In contrast to amateur players, professional players are part of sponsored teams and have extensive contractual obligations to their organisations. The number of professional esports players in Germany is unknown.
The ongoing COVID-19 pandemic has upended esports organisations’ plans for large in-person events for the foreseeable future. Due to health and safety concerns and governmental restrictions, the organisations have been forced to cancel regional and international esports events with audiences and move the competitions online.
The COVID-19 pandemic has had quite a significant impact on professional sports and the corresponding law. Although German law and statutes claim to provide a legal solution for every situation, the pandemic has led to a variety of new interpretations and legal assessments that had not previously existed.
Freedom of Association
Can a competition be stopped in the middle of the season? Will the season then be considered as valid or invalided? Can a system and/or structure of a competition be changed with immediate effect to the current season? The associations (eg, the DFB and DFL) were able to act and answer these questions under their fundamental right of “freedom of associations” that allows them to adopt their own rules and laws and change them likewise, provided that this does not violate equal or higher ranked rights of third parties.
In B2B and B2C relationships, on the other hand, parties had to make several compromises and find solutions applying the general statutes of German private law. Employment agreements needed to be interpreted regarding their duration and questions of payment. Services already rendered had to be reversed (eg, in the context of ticketing and sports travel). The former legal uncertainty in such extreme situations led to several changes in the field of legal drafting, especially in the area of terms and conditions.
Brexit has had a major impact on many areas of professional sports and the corresponding law. The inapplicability of EU freedom of movement principles will influence the transfer business in all professional sports leagues.
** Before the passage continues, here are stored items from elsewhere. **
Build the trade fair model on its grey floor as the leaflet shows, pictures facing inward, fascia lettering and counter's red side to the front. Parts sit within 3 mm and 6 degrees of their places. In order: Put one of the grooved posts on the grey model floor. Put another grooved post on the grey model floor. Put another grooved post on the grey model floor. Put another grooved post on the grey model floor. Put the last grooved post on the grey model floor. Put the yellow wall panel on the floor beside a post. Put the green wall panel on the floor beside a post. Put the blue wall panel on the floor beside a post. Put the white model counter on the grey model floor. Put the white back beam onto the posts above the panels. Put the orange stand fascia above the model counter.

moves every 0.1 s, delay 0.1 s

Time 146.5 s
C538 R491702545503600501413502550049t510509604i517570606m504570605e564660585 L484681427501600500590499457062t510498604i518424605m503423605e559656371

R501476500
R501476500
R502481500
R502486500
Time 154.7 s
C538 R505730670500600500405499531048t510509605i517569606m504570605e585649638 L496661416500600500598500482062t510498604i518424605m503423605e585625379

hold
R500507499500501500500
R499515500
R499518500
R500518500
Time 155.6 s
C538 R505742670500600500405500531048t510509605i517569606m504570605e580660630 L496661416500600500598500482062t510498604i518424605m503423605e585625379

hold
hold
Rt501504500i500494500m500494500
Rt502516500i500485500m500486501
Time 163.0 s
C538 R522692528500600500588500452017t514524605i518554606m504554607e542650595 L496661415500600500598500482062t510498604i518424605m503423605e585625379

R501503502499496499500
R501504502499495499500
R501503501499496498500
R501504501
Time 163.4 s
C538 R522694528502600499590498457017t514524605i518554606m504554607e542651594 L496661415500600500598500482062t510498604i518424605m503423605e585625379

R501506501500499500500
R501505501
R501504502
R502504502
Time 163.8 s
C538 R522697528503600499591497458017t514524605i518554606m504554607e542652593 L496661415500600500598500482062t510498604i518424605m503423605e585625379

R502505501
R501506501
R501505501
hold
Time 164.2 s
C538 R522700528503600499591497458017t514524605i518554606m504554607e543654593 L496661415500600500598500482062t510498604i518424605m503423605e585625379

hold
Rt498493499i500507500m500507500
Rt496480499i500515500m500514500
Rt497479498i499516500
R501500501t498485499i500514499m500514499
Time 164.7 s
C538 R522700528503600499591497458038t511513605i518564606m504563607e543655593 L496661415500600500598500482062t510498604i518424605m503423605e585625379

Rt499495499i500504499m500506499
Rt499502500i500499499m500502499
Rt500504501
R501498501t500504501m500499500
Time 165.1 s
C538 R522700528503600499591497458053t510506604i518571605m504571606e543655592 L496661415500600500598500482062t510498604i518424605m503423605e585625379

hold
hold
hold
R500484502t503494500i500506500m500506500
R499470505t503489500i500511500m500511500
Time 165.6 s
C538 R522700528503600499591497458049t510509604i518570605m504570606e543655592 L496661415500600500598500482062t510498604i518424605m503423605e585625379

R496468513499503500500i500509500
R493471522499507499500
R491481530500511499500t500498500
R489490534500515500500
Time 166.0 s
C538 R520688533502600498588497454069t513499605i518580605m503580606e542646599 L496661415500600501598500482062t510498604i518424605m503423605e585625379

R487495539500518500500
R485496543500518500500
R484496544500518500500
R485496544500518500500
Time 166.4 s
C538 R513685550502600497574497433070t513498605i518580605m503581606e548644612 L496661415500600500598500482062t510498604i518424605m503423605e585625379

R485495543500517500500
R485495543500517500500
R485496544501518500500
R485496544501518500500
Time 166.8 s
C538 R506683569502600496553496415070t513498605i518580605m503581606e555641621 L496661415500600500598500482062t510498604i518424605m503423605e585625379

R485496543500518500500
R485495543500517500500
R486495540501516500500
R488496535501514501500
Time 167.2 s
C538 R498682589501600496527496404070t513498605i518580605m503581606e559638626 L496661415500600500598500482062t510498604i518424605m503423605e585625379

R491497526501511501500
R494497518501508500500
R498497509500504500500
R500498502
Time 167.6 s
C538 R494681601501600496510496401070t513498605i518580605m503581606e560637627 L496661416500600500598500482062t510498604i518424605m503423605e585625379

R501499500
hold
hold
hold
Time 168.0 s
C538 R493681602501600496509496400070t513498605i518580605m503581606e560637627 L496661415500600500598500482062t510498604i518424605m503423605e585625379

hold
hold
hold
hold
The Premier League, for example, has already implemented certain restrictions for foreign players in order to protect and promote their own young talents.
Besides, sponsors (and other contractual parties) must answer different legal issues in the context of cross-border business with the UK (eg, tax issues, scope of trade mark protection and all kind of liability questions). Brexit-related legal advice should focus on the client's interest in gaining the best commercial results while avoiding negative effects on compliance and legal certainty. We expect this area of Brexit-related consulting to be very dynamic and that there will be a need for constant adaptations in the next couple of years.